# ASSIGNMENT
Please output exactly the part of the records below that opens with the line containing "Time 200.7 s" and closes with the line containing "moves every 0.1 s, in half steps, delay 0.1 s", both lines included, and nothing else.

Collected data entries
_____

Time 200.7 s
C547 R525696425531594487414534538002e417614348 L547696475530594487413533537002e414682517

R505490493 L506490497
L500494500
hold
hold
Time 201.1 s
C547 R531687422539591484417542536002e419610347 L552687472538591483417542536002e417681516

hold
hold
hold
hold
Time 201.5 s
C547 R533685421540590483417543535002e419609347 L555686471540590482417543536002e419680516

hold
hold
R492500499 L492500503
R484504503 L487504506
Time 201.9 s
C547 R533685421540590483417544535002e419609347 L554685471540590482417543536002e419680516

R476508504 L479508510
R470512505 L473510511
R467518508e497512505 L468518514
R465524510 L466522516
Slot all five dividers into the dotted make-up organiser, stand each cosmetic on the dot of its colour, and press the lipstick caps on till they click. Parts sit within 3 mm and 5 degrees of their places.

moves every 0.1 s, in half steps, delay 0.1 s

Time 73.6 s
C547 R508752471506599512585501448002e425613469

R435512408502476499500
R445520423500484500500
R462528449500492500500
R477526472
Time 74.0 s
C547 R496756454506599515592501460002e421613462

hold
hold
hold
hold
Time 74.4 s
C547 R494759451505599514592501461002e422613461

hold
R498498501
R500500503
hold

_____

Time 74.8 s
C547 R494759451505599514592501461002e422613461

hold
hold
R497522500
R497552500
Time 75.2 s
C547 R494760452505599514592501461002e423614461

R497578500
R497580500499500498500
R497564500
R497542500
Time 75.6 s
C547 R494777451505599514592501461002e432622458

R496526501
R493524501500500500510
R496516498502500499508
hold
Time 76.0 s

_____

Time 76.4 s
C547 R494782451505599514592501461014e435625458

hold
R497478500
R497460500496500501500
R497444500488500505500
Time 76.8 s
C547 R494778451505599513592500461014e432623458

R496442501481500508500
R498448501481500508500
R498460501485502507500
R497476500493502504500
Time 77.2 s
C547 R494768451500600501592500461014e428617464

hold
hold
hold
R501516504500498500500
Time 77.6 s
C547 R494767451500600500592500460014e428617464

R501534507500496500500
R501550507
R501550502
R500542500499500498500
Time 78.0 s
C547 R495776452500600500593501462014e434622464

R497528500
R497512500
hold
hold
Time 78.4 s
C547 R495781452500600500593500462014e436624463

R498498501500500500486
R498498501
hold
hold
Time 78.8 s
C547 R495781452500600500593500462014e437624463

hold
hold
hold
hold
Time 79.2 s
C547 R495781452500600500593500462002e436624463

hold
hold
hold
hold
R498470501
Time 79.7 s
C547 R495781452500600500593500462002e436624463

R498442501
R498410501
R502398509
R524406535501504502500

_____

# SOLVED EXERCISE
Time 200.7 s
C547 R525696425531594487414534538002e417614348 L547696475530594487413533537002e414682517

R505490493 L506490497
L500494500
hold
hold
Time 201.1 s
C547 R531687422539591484417542536002e419610347 L552687472538591483417542536002e417681516

hold
hold
hold
hold
Time 201.5 s
C547 R533685421540590483417543535002e419609347 L555686471540590482417543536002e419680516

hold
hold
R492500499 L492500503
R484504503 L487504506
Time 201.9 s
C547 R533685421540590483417544535002e419609347 L554685471540590482417543536002e419680516

R476508504 L479508510
R470512505 L473510511
R467518508e497512505 L468518514
R465524510 L466522516
Slot all five dividers into the dotted make-up organiser, stand each cosmetic on the dot of its colour, and press the lipstick caps on till they click. Parts sit within 3 mm and 5 degrees of their places.

moves every 0.1 s, in half steps, delay 0.1 s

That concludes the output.